Using the Re-Run DSA Option

An important feature of using Re-run DSAs is that the results are automatically returned to the main (or calling) DSA. The outputs from the Re-run DSA are distributed amongst all the outputs of the main DSA whose names match. The results of the Re-run are merged with the existing results of the calling DSA.

Additionally, the rows selected for processing by the Re-Run DSA are automatically deleted from the main DSA output step.

Note:

All data selected for re-run is included in a re-run operation so all of the source data output nodes from the calling DSA is sent to the secondary DSA for processing. The secondary DSA must have at least the same number of input nodes to receive the data. On a matching output tab, both the upper and lower task pane columns are output.

Note:

If you are using a long running temporary table, the row(s) must be deleted from that table in the Re-run DSA to avoid double counting.
  1. Create the DSA that you want re-run as a secondary DSA.

  2. Open the main DSA.

  3. Edit the output step to add secondary DSA processing. For more information about editing output nodes, see "Editing a Text Output Step".

  4. Ensure that one or more output columns of the Re-run DSA correspond to the output columns of the main DSA as in the following example:

    Surrounding text describes redsa.png.
  5. Select the Oracle DataLens Governance Studio tab.

  6. Select one of the review or match options from the Output Type section.

    The Other section is activated. The Count ALL rows and Display as Tree-Table options are active only when match options are selected.

    Surrounding text describes editoutput3.png.
  7. Select the Re-run DSA check box to activate the list of deployed DSAs that have an equal or greater number of columns as the selected output step.

    Surrounding text describes redsa1.png.
  8. Select the DSA that you want applied when the Re-run DSA function is used in the Governance Studio project.

    Note:

    If the DSA you want to use is not listed, you must exit this dialog, check the DSA in, and then return to this section. Only DSAs that are checked-in to the Oracle DataLens Server will appear in this list.
  9. Optional - To count the number of matching rows in the bottom pane of the tab, select Count ALL rows. See "Using the Apply DSA Option".

  10. Optional - To display the matching rows in an expandable tree format, select Display as Tree-Table. See "Using the Apply DSA Option".

  11. Click OK to complete the configuration of the Re-run secondary DSA.

  12. Check-In the DSA so that the changes are available in the Governance Studio project.

Using the Quick Lookup DSA Option

A Quick Lookup DSA is used in the output step of an Ngram matching DSA to show the variants that exist in the data for a given Ngram. The results from a Quick Lookup DSA are displayed in the Governance Studio on the Output tab for the Ngram output step.

  1. Create an Ngram matching DSA that you want use as a quick lookup DSA.

    See "Matching Ngrams".

  2. Open the main DSA.

  3. Edit the output step to add Quick Lookup DSA processing. For more information about editing output nodes, see "Editing a Text Output Step".

  4. Select the Oracle DataLens Governance Studio tab.
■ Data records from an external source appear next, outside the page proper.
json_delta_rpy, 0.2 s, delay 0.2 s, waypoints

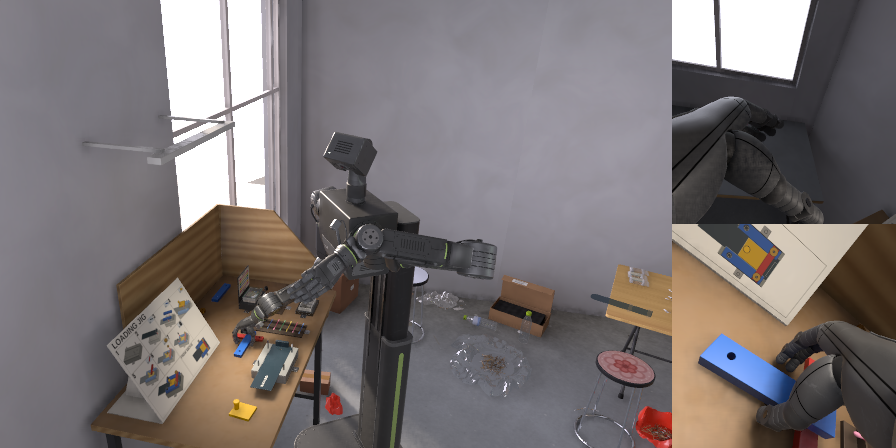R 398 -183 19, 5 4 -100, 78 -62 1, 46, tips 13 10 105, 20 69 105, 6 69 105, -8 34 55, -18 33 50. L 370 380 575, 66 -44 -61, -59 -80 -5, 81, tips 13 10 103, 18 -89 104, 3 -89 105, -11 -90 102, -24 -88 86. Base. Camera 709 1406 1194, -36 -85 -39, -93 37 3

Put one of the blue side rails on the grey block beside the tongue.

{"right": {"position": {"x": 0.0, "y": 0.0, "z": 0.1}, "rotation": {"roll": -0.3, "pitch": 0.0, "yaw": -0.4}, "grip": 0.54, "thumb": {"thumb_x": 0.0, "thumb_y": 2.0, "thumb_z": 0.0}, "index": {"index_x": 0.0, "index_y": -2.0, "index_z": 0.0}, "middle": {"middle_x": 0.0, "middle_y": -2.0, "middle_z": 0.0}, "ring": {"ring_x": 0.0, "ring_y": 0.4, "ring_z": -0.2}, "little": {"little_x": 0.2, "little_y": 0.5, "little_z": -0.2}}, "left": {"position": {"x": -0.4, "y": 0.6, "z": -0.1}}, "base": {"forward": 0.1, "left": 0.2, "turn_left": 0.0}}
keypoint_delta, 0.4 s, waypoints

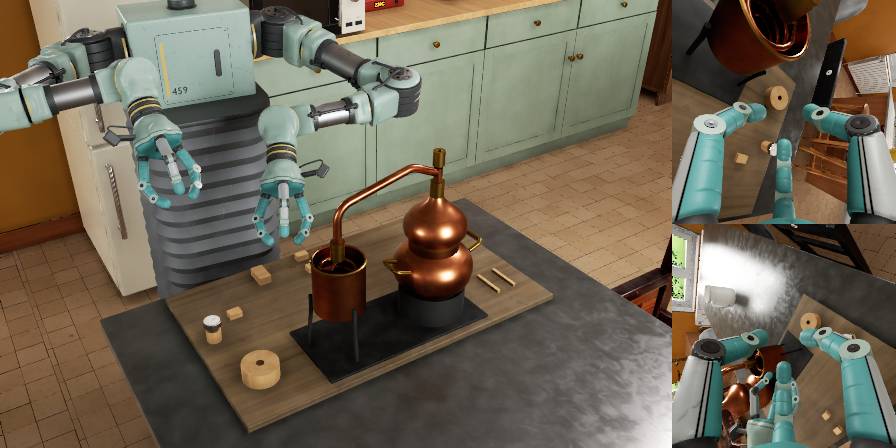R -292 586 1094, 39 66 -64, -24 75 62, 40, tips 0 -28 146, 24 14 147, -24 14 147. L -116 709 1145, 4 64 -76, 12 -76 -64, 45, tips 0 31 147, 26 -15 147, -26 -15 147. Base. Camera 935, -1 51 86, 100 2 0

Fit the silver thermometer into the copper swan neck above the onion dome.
  5. Select one of the review or match options from the Output Type section.

    The Other section is activated. The Count ALL rows and Display as Tree-Table options are active only when match options are selected.

    Surrounding text describes editoutput3.png.
  6. Select the Quick Lookup DSA check box to activate the list of deployed DSAs that have an equal or greater number of columns as the selected output step.

    Surrounding text describes redsa1.png.
  7. Select the DSA that you want applied when the Quick Lookup DSA function is used in the Governance Studio project.

    Note:

    If the DSA you want to use is not listed, you must exit this dialog, check the DSA in, and then return to this section. Only DSAs that are checked-in to the Oracle DataLens Server will appear in this list.
  8. Optional - To count the number of matching rows in the bottom pane of the tab, select Count ALL rows. See "Using the Apply DSA Option".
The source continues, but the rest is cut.